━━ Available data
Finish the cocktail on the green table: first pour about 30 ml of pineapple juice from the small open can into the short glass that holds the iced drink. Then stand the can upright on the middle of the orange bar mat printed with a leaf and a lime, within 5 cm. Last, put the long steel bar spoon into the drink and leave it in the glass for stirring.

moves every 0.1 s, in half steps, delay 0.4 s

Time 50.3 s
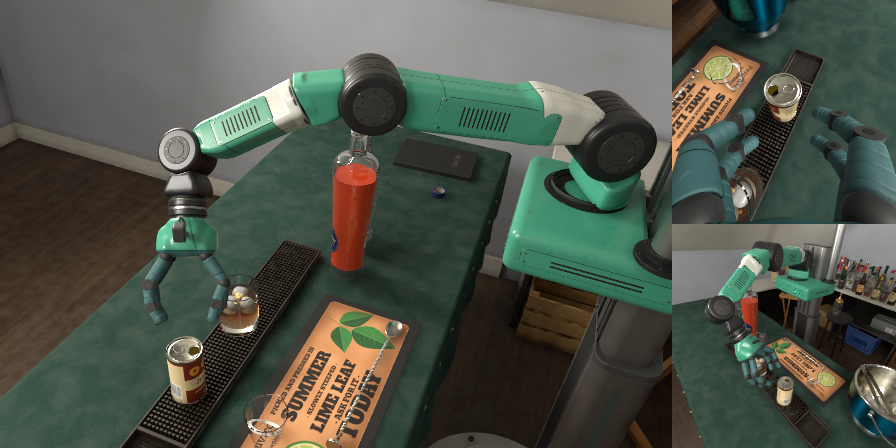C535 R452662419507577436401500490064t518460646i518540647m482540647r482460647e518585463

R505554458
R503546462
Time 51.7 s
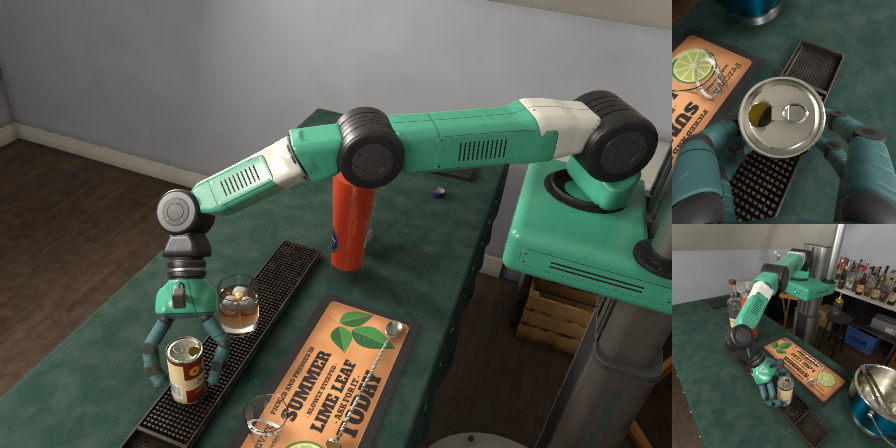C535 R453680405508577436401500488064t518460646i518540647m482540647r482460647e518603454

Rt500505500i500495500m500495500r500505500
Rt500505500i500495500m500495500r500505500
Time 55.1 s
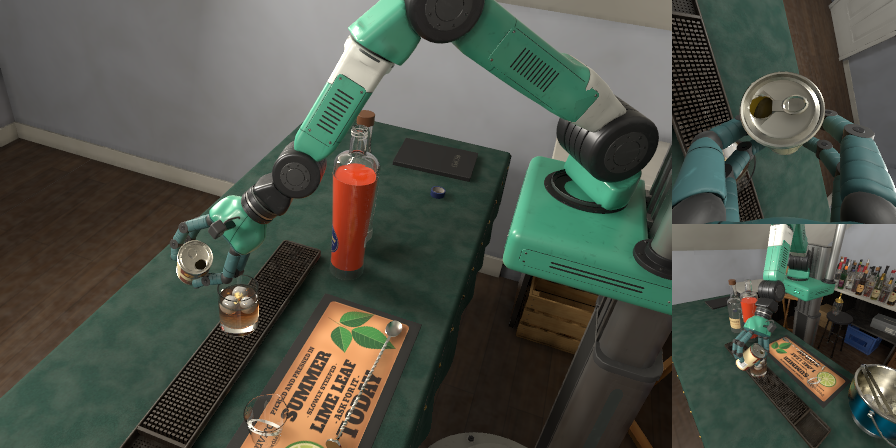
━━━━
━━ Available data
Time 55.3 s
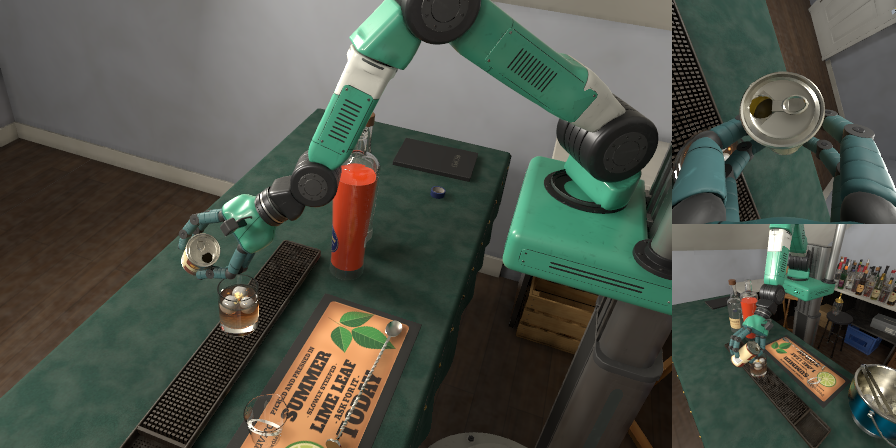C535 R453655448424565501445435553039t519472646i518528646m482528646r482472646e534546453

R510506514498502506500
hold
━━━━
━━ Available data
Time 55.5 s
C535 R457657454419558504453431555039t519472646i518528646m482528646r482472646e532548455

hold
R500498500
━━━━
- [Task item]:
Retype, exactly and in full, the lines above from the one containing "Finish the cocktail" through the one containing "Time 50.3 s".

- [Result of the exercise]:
Finish the cocktail on the green table: first pour about 30 ml of pineapple juice from the small open can into the short glass that holds the iced drink. Then stand the can upright on the middle of the orange bar mat printed with a leaf and a lime, within 5 cm. Last, put the long steel bar spoon into the drink and leave it in the glass for stirring.

moves every 0.1 s, in half steps, delay 0.4 s

Time 50.3 s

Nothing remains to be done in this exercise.